- Born: Henry Barcroft 18 October 1904 Cambridge
- Died: 11 January 1998 (aged 93)
- Education: King's College, Cambridge
- Spouse: Bridget (Biddy) Ramsey (1933–1990)
- Children: 4
- Awards: FRS;
- Scientific career
- Fields: Physiology
- Workplaces: University College, London; Queen's University, Belfast; St Thomas' Hospital, London;

= Henry Barcroft =

British scientist and academic

Henry Barcroft (18 October 1904 – 11 January 1998) was a British scientist and academic, who was Professor of Physiology at St Thomas' Hospital Medical School, London from 1948 to 1971.

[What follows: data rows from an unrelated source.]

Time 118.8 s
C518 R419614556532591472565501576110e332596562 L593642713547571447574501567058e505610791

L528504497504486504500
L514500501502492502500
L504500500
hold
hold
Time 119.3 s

==Early life and education==
Barcroft was born in Cambridge, and came from a distinguished Irish Quaker family: his father was Sir Joseph Barcroft, Professor of Physiology at Cambridge; and his mother, Mary "Minnie" Ball, was the daughter of Sir Robert Ball, one-time Royal Astronomer of Ireland who later became Lowndean Professor of Astronomy and Geometry at Cambridge.

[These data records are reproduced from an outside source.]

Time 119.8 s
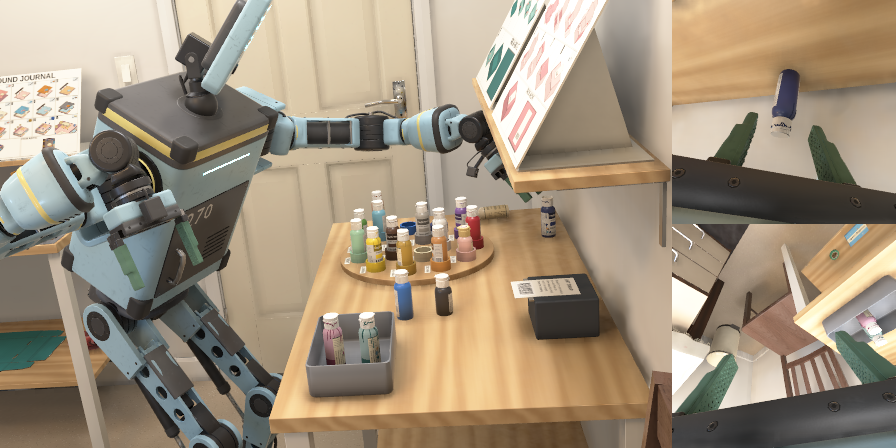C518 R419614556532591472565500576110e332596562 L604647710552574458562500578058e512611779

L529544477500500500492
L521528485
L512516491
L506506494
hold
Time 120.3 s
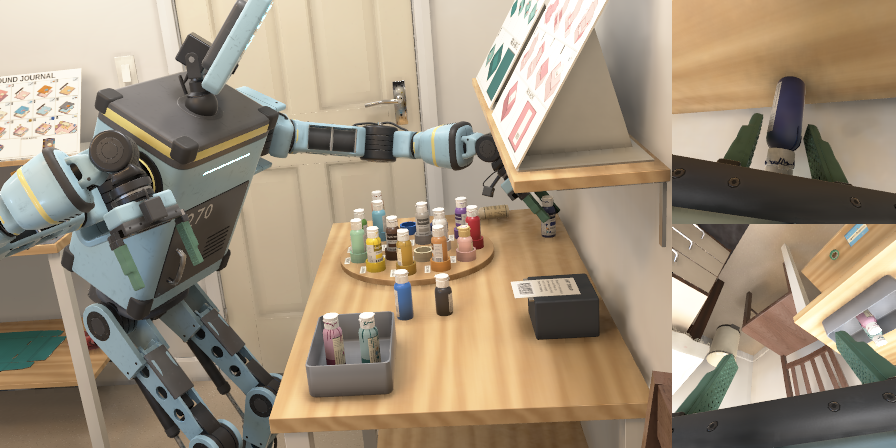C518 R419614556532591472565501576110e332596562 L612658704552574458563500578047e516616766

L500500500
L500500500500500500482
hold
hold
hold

Barcroft was educated at King's College School as a non-choral day boy, and later as a boarder at Marlborough College, where he won a Bethune Baker scholarship to study Botany, Zoology and Chemistry at King's College, Cambridge. Whilst at Cambridge he and his father jointly published two papers on blood circulation, and haemoglobin in invertebrates. He graduated in 1927 with first class honours in both parts of the Natural Sciences tripos, and then began his research work in physiology, his particular area of interest being the effect of intravenous adrenaline on aortic blood flow in dogs. He developed a new form of the stromuhr to measure the rate of blood flow at frequent intervals - an upgrade on the devices available at the time which could only take an average reading over a long period of time; he demonstrated this to the Physiological Society in January 1928. Failing to secure a Fellowship at Cambridge, Barcroft took up a Harmsworth Scholarship at St Mary's Hospital, London, where he obtained his MRCS and LRCP in 1932.

==Career==
In 1932 Barcroft joined the Department of Physiology at University College London (UCL) where he continued to work on blood flow in animals. In 1935, he was appointed Dunville Professor of Physiology at Queen's University, Belfast, where, in collaboration with Otto Edholm, he developed the techniques of venous occlusion plethysmography, a means of measuring blood flow in limbs. During the Second World War he and Edholm carried out research on the effects of haemorrhage at the British Postgraduate Medical School in Hammersmith, London.

In 1948 Barcroft was appointed to the chair of Physiology at the Sherrington School of Physiology, St Thomas' Hospital, London where he continued his research work over a wide range of physiological areas, in particular in muscle blood flow in rhythmic exercise, the mechanism of functional hyperaemia, and vascular responses to catecholamines (hormones released into the blood during times of physical or emotional stress). In 1953, along with Jeremy Swan, he published Sympathetic Control of Human Blood Vessels, the first monograph of the Physiological Society series.

Barcroft retired from St. Thomas' Hospital in 1971, but continued to serve as Vice President of the Research Defence Society, and until 1975 as a member of the Board of Trustees of the Wellcome Trust. In November 1997, nine weeks before his death, he attended a lecture celebrating his contribution to his subject and the Sherrington School of Physiology, at a meeting of the Physiological Society at St Thomas' Hospital.

==Awards and honours==
Barcroft was elected to a Fellowship of the Royal Society in 1953. He was awarded honorary doctorates by Queen's University, Belfast, the University of Western Australia, and the University of Innsbruck. In 1975 he was Robert Campbell Memorial Orator at the Ulster Medical Society. In June 2022, the Physiological Society unveiled a blue plaque in his honour at Queen's University, Belfast.

==Personal life==
In 1933 he married Dr Bridget (Biddy) Ramsey, elder daughter of Arthur Ramsey, President of Magdalene College, Cambridge. They had four children.